John pulled the prison body receipts from a file and pushed them, one at a time, across the table. He let Wallace stew for a minute before he spoke. “These prison records say something else. You definitely had something going on with Sherman.”
Wallace picked up one of the receipts, glanced at it, and pushed it back to John.
“I picked up a prisoner, so what?”
“You knew who you were picking up at the prison?”
“I go where they tell me to go and pick up who they tell me to. Simple as that.”
“And you picked up Sherman six times over the last year?”
“If you say so.”
“According to the prison records, you were the only transport officer to pick up Sherman for his court appearances. Is that unusual?”
Wallace shrugged.
“So what? Prison inmates go out to court all the time,” Parker said.
“How’s that work exactly?” Paula asked.
“The court issues an order for removal, and the sheriff’s department picks them up,” Parker responded.
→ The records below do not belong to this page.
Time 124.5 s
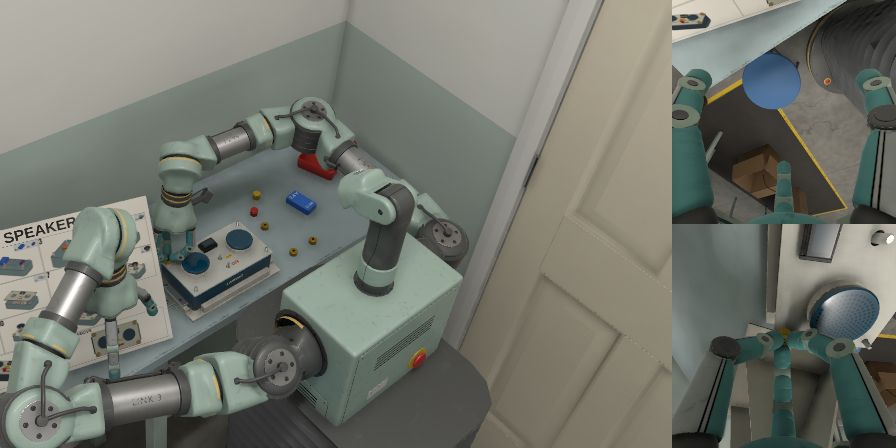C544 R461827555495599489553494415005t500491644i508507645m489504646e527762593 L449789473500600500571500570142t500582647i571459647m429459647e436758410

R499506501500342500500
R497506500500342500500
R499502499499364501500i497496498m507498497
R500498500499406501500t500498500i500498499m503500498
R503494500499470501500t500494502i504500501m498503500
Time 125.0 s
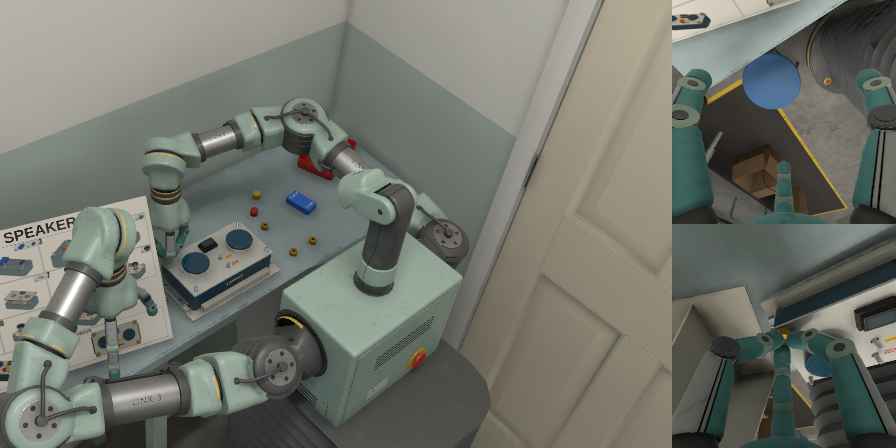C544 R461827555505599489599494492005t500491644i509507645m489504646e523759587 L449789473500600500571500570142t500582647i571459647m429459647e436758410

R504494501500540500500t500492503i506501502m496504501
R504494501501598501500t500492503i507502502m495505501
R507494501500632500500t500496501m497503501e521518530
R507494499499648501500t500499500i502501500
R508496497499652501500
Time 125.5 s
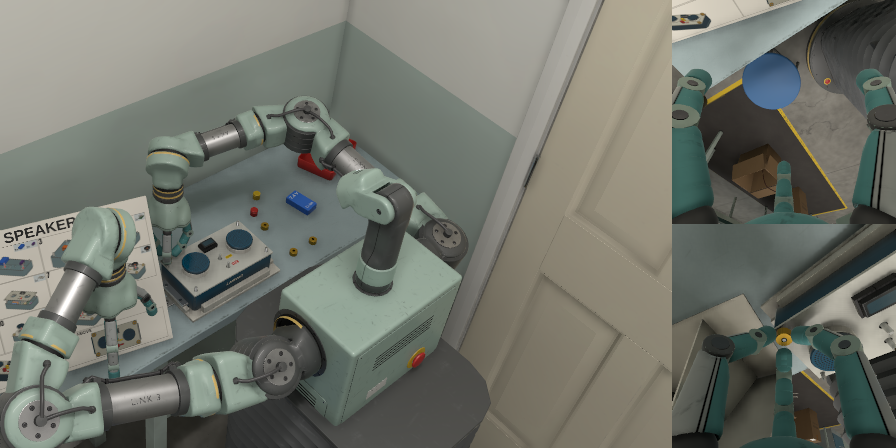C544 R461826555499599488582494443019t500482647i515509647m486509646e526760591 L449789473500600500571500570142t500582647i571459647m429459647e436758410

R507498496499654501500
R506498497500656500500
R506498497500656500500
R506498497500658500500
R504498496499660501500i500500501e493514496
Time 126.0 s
“That’s right. Except, in this case, all the removal orders from the court were fakes. There were no court appearances, and Sherman was never booked into the jail for holding. So how’s that work?” Paula glanced from Parker to Sergeant Wallace.
“I just transport who they tell me to. It ain’t my job to call the court and see if they still need them or not,” Wallace said.
“So where did you and Sherman go? You didn’t book him into jail. So was it a nice romantic moonlight drive?” Paula said.
“I pick ’em up and drop ’em off. If someone’s telling you they don’t have any booking record, then that’s on them, not me.”
“Where is Sherman?”
“How the hell would I know?”
“Because you picked him up from the hospital and took him to your place,” Paula said.
“As a favor.”
“I thought you didn’t have anything to do with him,” John said.